9. In Paragraph 1, The above aerogel composite is an aerogel composite having a moisture impregnation rate (weight%) represented by the following Formula 1 of 15 weight% or less: [Equation 1] Moisture impregnation rate (weight%) = {(Weight of specimen after impregnation - Weight of specimen before impregnation) / (Weight of specimen before impregnation)} X 100 In the above Equation 1, the weight of the specimen after impregnation refers to the weight of the aerogel composite specimen after impregnating it in distilled water at 21±2 ℃ for 15 minutes.

10. In Paragraph 1, An aerogel composite having a thickness of 0.5 mm to 20 mm.

11. In Paragraph 1, The density of the above aerogel composite is 0.05 to 0.50 g / cm³ 3 Phosphorus, aerogel complex.

12. In Paragraph 1, The above aerogel is an aerogel composite comprising silica, methylsilylated silica, dimethylsilylated silica, trimethylsilylated silica, or a mixture thereof.

13. In Paragraph 1, The above aerogel is an aerogel composite comprising secondary aerogel particles formed by the aggregation or bonding of multiple primary aerogel particles having a particle size greater than 0 and less than or equal to 5 nm.

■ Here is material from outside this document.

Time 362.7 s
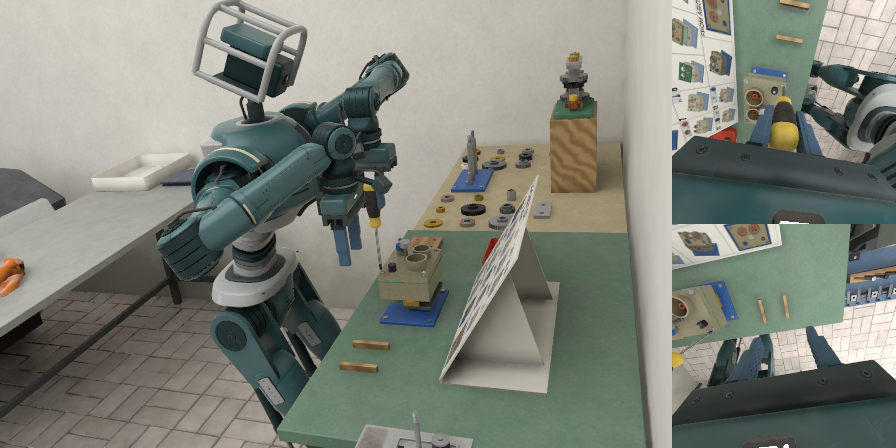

14. In Paragraph 1, The above aerogel composite has a compressive strength of 20 kPa to 80 kPa at 10% strain and a tensile strength of 30 N / cm 2 up to 60 N / cm 2 Aerogel composite that is.

15. An insulating member comprising an aerogel composite of any one of claims 1 to 14.

16. In Paragraph 15, The insulating member further comprises a supporting member positioned on at least one of the upper and lower surfaces of the aerogel composite.